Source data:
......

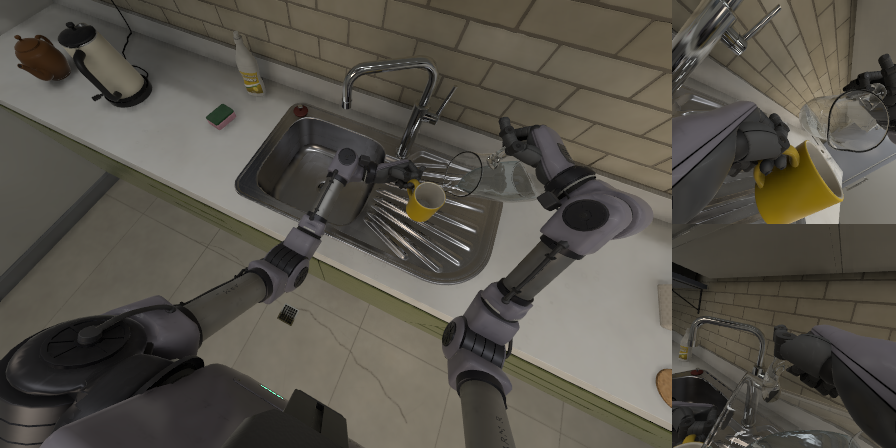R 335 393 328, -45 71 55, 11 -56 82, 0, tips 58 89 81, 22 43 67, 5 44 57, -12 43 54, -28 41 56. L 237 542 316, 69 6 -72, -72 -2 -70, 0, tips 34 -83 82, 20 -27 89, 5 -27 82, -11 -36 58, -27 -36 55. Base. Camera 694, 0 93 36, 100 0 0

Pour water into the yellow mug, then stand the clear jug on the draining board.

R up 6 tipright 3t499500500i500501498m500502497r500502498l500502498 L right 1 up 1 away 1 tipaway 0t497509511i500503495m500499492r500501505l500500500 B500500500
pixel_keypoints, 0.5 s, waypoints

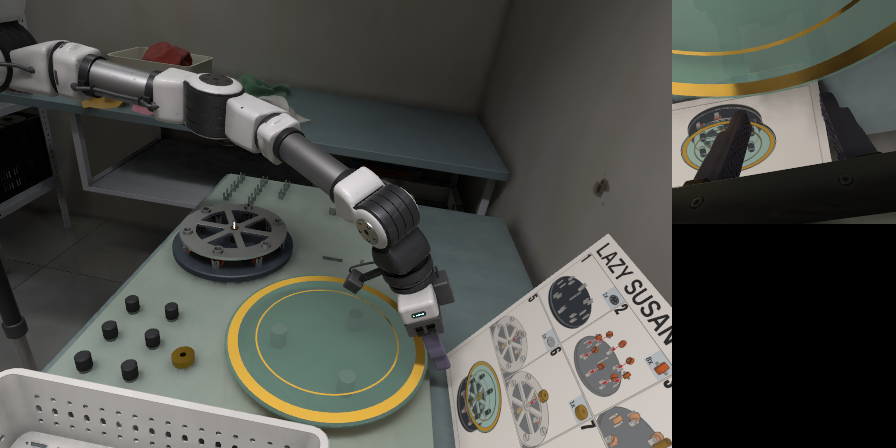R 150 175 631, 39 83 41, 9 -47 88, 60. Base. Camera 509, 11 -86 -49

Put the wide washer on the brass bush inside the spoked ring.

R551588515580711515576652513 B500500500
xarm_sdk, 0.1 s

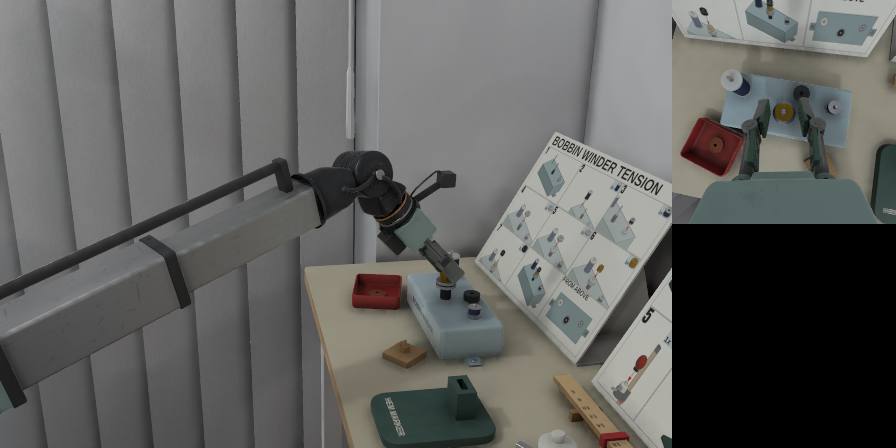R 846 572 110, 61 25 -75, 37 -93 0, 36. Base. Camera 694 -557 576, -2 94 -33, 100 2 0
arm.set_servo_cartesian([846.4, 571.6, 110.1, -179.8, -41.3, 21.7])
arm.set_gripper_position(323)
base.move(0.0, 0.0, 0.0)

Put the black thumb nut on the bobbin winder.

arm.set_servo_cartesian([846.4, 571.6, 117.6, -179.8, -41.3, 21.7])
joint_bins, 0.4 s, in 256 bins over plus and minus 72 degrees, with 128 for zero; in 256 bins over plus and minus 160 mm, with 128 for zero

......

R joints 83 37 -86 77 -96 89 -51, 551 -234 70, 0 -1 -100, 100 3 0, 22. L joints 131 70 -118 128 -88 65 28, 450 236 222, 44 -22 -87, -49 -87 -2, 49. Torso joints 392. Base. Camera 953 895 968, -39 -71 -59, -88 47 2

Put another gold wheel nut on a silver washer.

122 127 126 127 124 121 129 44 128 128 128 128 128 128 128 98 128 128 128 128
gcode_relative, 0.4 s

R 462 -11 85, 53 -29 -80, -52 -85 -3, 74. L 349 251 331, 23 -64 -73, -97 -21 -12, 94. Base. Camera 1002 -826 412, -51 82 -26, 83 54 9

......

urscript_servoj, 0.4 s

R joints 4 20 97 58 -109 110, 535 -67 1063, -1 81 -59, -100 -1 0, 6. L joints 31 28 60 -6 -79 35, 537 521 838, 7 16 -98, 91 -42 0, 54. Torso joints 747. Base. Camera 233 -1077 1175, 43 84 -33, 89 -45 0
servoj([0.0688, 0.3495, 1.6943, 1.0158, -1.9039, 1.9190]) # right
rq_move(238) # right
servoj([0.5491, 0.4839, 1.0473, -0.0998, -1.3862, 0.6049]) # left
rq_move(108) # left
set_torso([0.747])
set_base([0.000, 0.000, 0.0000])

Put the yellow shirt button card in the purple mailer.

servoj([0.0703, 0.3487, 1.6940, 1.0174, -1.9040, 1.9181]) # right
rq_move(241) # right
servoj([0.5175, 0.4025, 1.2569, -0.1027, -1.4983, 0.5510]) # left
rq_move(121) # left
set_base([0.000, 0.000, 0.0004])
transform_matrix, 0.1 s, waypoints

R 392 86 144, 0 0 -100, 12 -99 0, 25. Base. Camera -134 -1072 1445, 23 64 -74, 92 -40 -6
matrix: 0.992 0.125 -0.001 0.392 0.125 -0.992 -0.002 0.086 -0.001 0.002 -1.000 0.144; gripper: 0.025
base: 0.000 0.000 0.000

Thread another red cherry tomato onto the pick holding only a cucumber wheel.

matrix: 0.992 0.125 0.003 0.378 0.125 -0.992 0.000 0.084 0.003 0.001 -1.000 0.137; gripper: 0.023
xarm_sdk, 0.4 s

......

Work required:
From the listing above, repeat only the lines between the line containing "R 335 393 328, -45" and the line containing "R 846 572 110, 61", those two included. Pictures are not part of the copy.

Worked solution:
R 335 393 328, -45 71 55, 11 -56 82, 0, tips 58 89 81, 22 43 67, 5 44 57, -12 43 54, -28 41 56. L 237 542 316, 69 6 -72, -72 -2 -70, 0, tips 34 -83 82, 20 -27 89, 5 -27 82, -11 -36 58, -27 -36 55. Base. Camera 694, 0 93 36, 100 0 0

Pour water into the yellow mug, then stand the clear jug on the draining board.

R up 6 tipright 3t499500500i500501498m500502497r500502498l500502498 L right 1 up 1 away 1 tipaway 0t497509511i500503495m500499492r500501505l500500500 B500500500
pixel_keypoints, 0.5 s, waypoints

R 150 175 631, 39 83 41, 9 -47 88, 60. Base. Camera 509, 11 -86 -49

Put the wide washer on the brass bush inside the spoked ring.

R551588515580711515576652513 B500500500
xarm_sdk, 0.1 s

R 846 572 110, 61 25 -75, 37 -93 0, 36. Base. Camera 694 -557 576, -2 94 -33, 100 2 0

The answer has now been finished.